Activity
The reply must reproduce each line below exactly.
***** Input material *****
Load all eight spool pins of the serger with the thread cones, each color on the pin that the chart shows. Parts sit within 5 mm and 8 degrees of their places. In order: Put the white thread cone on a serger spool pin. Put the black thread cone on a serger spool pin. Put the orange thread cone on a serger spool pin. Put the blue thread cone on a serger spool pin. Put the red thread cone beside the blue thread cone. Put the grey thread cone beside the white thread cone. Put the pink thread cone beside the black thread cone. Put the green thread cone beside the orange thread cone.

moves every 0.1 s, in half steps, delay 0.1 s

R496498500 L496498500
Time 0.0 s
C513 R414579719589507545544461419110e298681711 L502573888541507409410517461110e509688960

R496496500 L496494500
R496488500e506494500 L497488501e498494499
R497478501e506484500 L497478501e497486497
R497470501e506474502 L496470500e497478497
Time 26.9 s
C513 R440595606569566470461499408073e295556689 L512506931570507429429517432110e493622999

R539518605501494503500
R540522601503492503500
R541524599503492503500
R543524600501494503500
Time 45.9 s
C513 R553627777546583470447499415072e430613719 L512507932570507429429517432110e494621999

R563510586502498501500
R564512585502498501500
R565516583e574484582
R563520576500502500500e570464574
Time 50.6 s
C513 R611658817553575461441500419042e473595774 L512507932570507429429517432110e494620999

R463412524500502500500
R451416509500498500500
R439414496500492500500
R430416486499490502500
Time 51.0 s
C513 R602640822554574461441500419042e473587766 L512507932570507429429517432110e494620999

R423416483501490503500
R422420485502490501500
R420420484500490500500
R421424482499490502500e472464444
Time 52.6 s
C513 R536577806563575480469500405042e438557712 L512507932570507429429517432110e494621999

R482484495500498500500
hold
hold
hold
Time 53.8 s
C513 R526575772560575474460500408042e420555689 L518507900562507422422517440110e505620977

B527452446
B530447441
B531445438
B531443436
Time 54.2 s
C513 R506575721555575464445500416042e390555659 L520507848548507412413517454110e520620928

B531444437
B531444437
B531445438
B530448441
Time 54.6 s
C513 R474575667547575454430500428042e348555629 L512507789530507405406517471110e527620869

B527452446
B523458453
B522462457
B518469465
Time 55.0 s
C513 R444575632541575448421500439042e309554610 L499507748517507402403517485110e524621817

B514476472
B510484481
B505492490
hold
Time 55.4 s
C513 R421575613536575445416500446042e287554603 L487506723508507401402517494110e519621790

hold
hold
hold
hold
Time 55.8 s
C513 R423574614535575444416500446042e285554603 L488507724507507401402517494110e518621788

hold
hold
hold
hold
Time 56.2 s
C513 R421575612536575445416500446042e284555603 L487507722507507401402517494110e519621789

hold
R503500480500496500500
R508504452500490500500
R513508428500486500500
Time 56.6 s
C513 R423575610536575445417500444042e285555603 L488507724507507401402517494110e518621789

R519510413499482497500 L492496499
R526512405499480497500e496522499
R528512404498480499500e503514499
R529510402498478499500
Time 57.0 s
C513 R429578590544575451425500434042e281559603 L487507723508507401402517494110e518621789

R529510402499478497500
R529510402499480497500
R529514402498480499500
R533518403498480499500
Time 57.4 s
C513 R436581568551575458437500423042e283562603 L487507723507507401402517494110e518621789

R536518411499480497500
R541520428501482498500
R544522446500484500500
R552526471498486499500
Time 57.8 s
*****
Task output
Load all eight spool pins of the serger with the thread cones, each color on the pin that the chart shows. Parts sit within 5 mm and 8 degrees of their places. In order: Put the white thread cone on a serger spool pin. Put the black thread cone on a serger spool pin. Put the orange thread cone on a serger spool pin. Put the blue thread cone on a serger spool pin. Put the red thread cone beside the blue thread cone. Put the grey thread cone beside the white thread cone. Put the pink thread cone beside the black thread cone. Put the green thread cone beside the orange thread cone.

moves every 0.1 s, in half steps, delay 0.1 s

R496498500 L496498500
Time 0.0 s
C513 R414579719589507545544461419110e298681711 L502573888541507409410517461110e509688960

R496496500 L496494500
R496488500e506494500 L497488501e498494499
R497478501e506484500 L497478501e497486497
R497470501e506474502 L496470500e497478497
Time 26.9 s
C513 R440595606569566470461499408073e295556689 L512506931570507429429517432110e493622999

R539518605501494503500
R540522601503492503500
R541524599503492503500
R543524600501494503500
Time 45.9 s
C513 R553627777546583470447499415072e430613719 L512507932570507429429517432110e494621999

R563510586502498501500
R564512585502498501500
R565516583e574484582
R563520576500502500500e570464574
Time 50.6 s
C513 R611658817553575461441500419042e473595774 L512507932570507429429517432110e494620999

R463412524500502500500
R451416509500498500500
R439414496500492500500
R430416486499490502500
Time 51.0 s
C513 R602640822554574461441500419042e473587766 L512507932570507429429517432110e494620999

R423416483501490503500
R422420485502490501500
R420420484500490500500
R421424482499490502500e472464444
Time 52.6 s
C513 R536577806563575480469500405042e438557712 L512507932570507429429517432110e494621999

R482484495500498500500
hold
hold
hold
Time 53.8 s
C513 R526575772560575474460500408042e420555689 L518507900562507422422517440110e505620977

B527452446
B530447441
B531445438
B531443436
Time 54.2 s
C513 R506575721555575464445500416042e390555659 L520507848548507412413517454110e520620928

B531444437
B531444437
B531445438
B530448441
Time 54.6 s
C513 R474575667547575454430500428042e348555629 L512507789530507405406517471110e527620869

B527452446
B523458453
B522462457
B518469465
Time 55.0 s
C513 R444575632541575448421500439042e309554610 L499507748517507402403517485110e524621817

B514476472
B510484481
B505492490
hold
Time 55.4 s
C513 R421575613536575445416500446042e287554603 L487506723508507401402517494110e519621790

hold
hold
hold
hold
Time 55.8 s
C513 R423574614535575444416500446042e285554603 L488507724507507401402517494110e518621788

hold
hold
hold
hold
Time 56.2 s
C513 R421575612536575445416500446042e284555603 L487507722507507401402517494110e519621789

hold
R503500480500496500500
R508504452500490500500
R513508428500486500500
Time 56.6 s
C513 R423575610536575445417500444042e285555603 L488507724507507401402517494110e518621789

R519510413499482497500 L492496499
R526512405499480497500e496522499
R528512404498480499500e503514499
R529510402498478499500
Time 57.0 s
C513 R429578590544575451425500434042e281559603 L487507723508507401402517494110e518621789

R529510402499478497500
R529510402499480497500
R529514402498480499500
R533518403498480499500
Time 57.4 s
C513 R436581568551575458437500423042e283562603 L487507723507507401402517494110e518621789

R536518411499480497500
R541520428501482498500
R544522446500484500500
R552526471498486499500
Time 57.8 s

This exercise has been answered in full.